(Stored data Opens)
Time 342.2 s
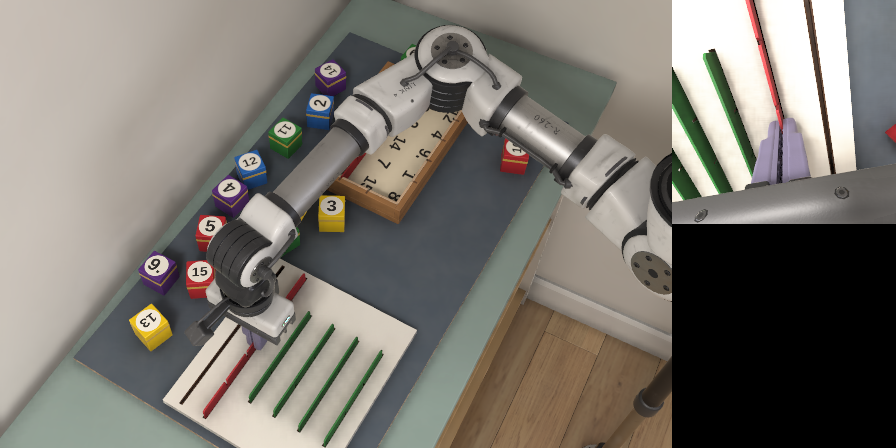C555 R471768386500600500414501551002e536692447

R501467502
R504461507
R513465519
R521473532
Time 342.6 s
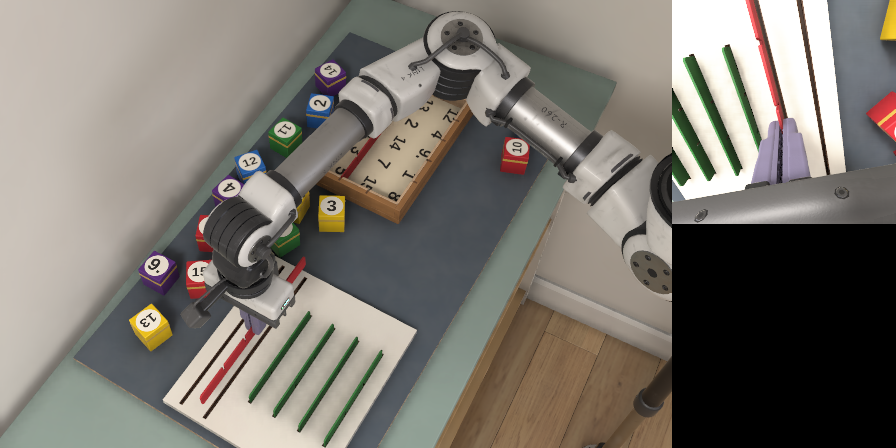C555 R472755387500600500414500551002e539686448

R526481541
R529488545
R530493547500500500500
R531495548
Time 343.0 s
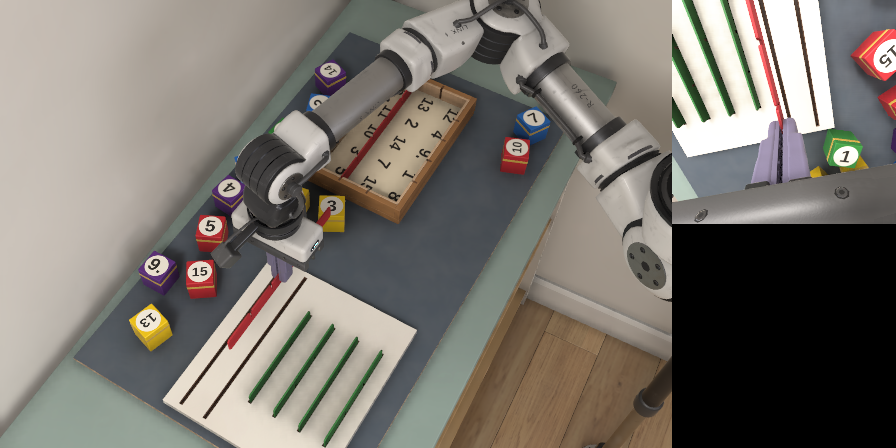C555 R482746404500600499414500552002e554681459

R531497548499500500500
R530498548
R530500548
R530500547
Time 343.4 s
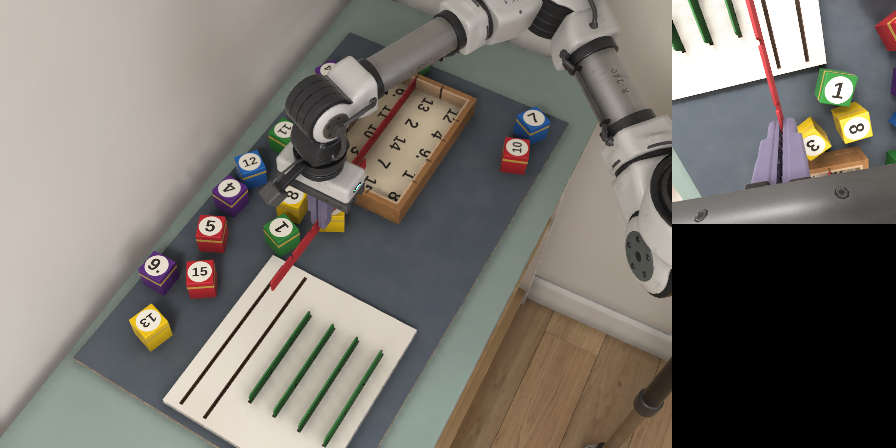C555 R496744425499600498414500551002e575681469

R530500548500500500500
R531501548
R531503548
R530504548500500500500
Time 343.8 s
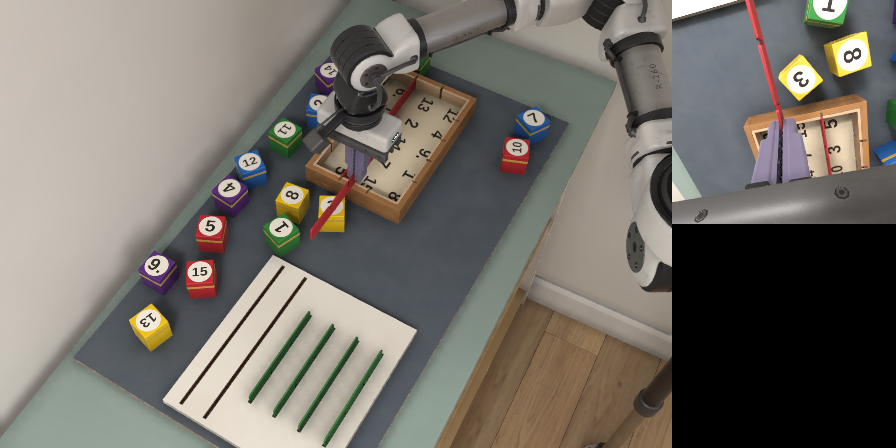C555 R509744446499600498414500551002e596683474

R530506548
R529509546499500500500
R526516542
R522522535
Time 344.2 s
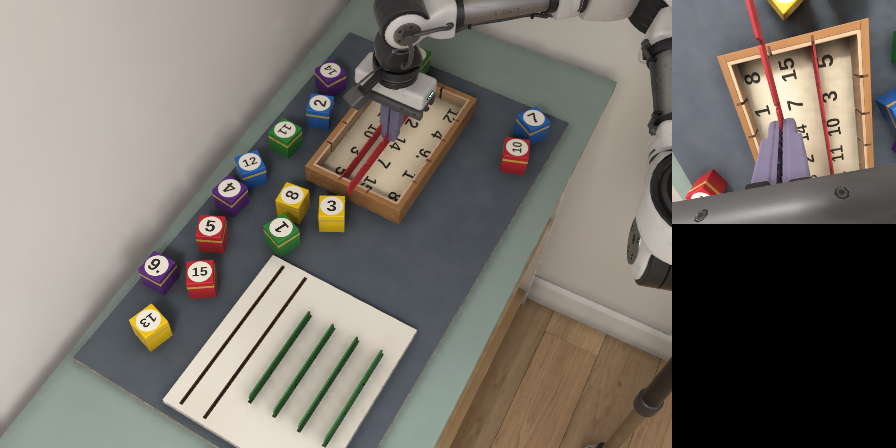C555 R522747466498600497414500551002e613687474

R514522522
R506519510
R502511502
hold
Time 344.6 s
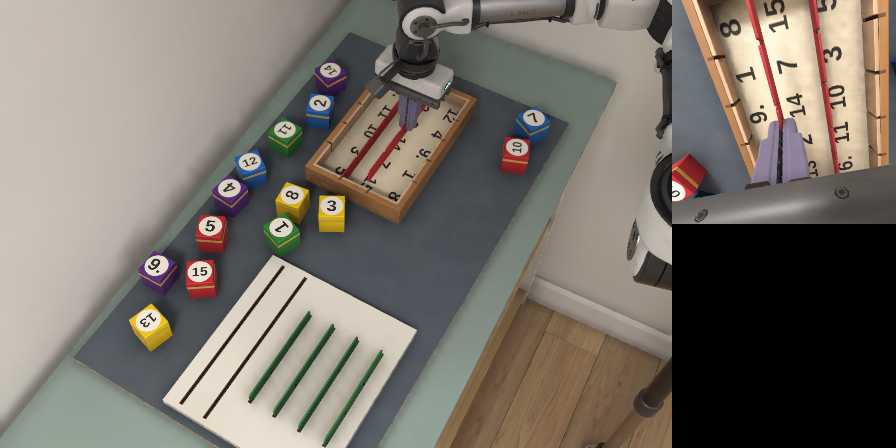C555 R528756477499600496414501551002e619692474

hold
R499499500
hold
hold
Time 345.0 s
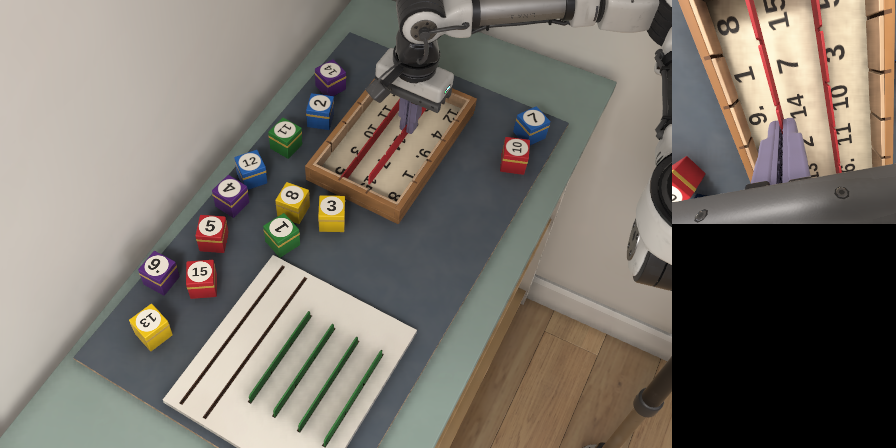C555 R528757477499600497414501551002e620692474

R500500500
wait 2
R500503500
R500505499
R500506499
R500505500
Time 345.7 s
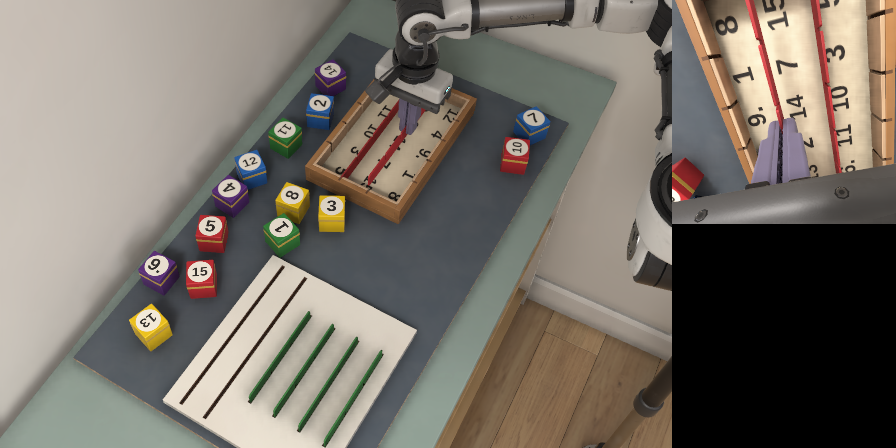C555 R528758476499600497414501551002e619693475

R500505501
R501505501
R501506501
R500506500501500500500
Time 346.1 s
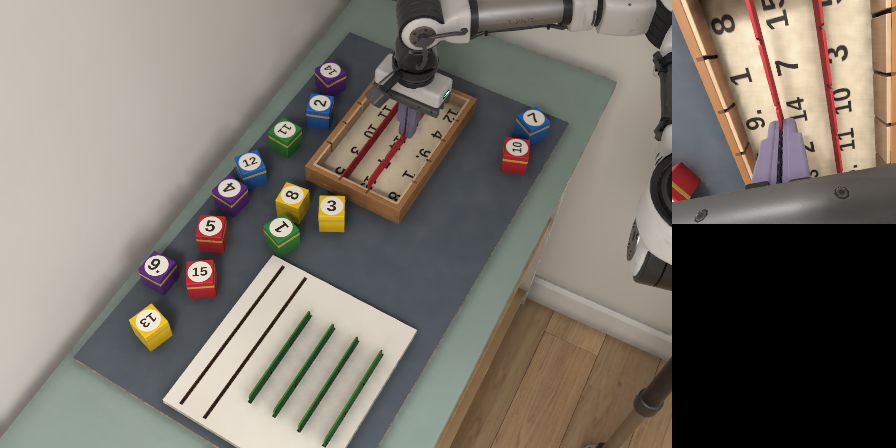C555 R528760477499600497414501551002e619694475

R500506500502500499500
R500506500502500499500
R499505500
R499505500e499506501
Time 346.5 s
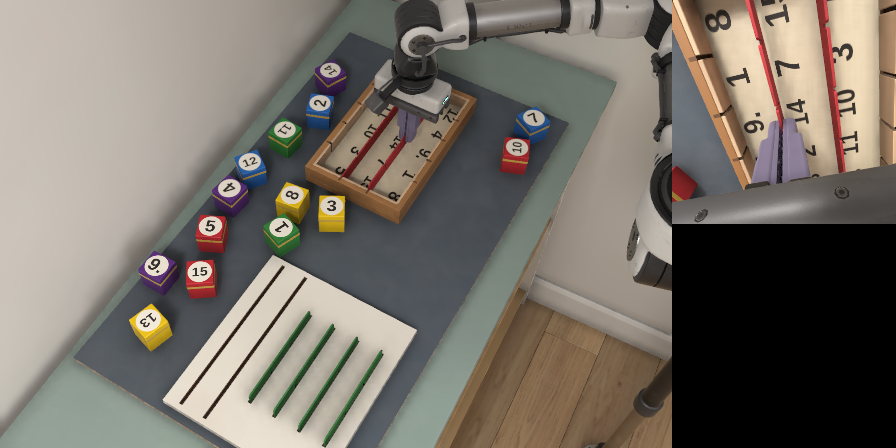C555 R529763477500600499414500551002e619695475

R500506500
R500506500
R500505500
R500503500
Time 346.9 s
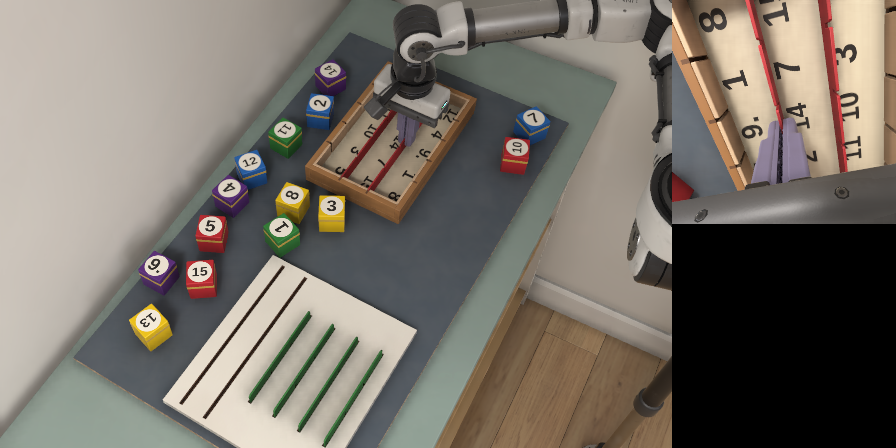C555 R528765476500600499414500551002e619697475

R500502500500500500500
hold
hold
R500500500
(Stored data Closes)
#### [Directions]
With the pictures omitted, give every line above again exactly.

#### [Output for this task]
Time 342.2 s
C555 R471768386500600500414501551002e536692447

R501467502
R504461507
R513465519
R521473532
Time 342.6 s
C555 R472755387500600500414500551002e539686448

R526481541
R529488545
R530493547500500500500
R531495548
Time 343.0 s
C555 R482746404500600499414500552002e554681459

R531497548499500500500
R530498548
R530500548
R530500547
Time 343.4 s
C555 R496744425499600498414500551002e575681469

R530500548500500500500
R531501548
R531503548
R530504548500500500500
Time 343.8 s
C555 R509744446499600498414500551002e596683474

R530506548
R529509546499500500500
R526516542
R522522535
Time 344.2 s
C555 R522747466498600497414500551002e613687474

R514522522
R506519510
R502511502
hold
Time 344.6 s
C555 R528756477499600496414501551002e619692474

hold
R499499500
hold
hold
Time 345.0 s
C555 R528757477499600497414501551002e620692474

R500500500
wait 2
R500503500
R500505499
R500506499
R500505500
Time 345.7 s
C555 R528758476499600497414501551002e619693475

R500505501
R501505501
R501506501
R500506500501500500500
Time 346.1 s
C555 R528760477499600497414501551002e619694475

R500506500502500499500
R500506500502500499500
R499505500
R499505500e499506501
Time 346.5 s
C555 R529763477500600499414500551002e619695475

R500506500
R500506500
R500505500
R500503500
Time 346.9 s
C555 R528765476500600499414500551002e619697475

R500502500500500500500
hold
hold
R500500500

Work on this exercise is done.